CRM Hygiene Scanner
Scan a CSV export of CRM data (contacts, companies, or deals), detect duplicates, flag stale records, measure data completeness, calculate an overall quality score, and produce a prioritized cleanup plan. This is a read-only audit — the original file is never modified.
Tools Used
- Read — load the CSV file and any existing hygiene reports
- Write — save the hygiene report to
docs/crm-hygiene-report.md - Bash — run Python one-liners for CSV parsing, fuzzy matching, and statistical analysis
- Glob — check for existing reports before overwriting
Methodology
Follow these steps in order.
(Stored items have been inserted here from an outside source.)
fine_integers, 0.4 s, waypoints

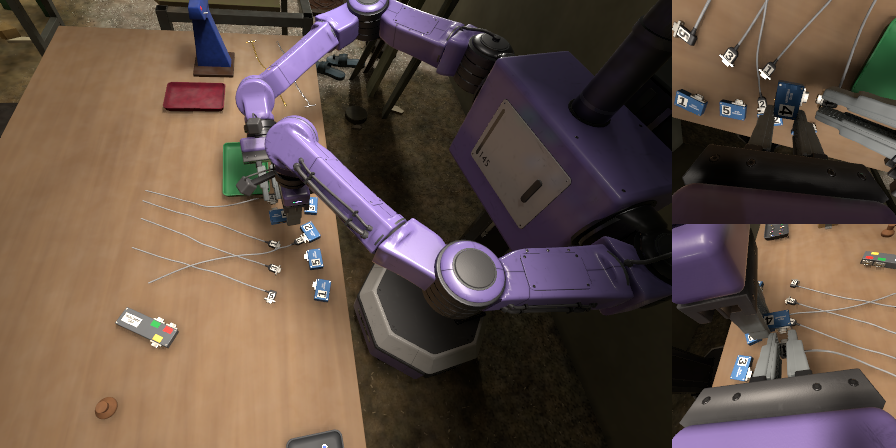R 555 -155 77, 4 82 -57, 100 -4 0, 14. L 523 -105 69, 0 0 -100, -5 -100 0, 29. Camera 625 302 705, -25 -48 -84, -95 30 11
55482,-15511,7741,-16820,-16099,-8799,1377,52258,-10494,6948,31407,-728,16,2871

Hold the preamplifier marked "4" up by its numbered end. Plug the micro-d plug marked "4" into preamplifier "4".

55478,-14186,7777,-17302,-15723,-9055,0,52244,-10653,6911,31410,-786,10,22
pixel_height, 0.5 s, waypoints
Do not skip steps. Do not fabricate data.
Step 1: Input
Ask the user for four pieces of information before proceeding:
To run the CRM hygiene scan, I need:
- CRM export file path — path to the CSV file on disk
- Data type — is this contacts, companies, or deals/opportunities?
- CRM system — which CRM did this come from? (HubSpot, Salesforce, Pipedrive, or other)
- Critical fields — which fields matter most for your business? (e.g., email, phone, company name, deal stage, last activity date, owner)
Wait for all four answers. Do not assume defaults.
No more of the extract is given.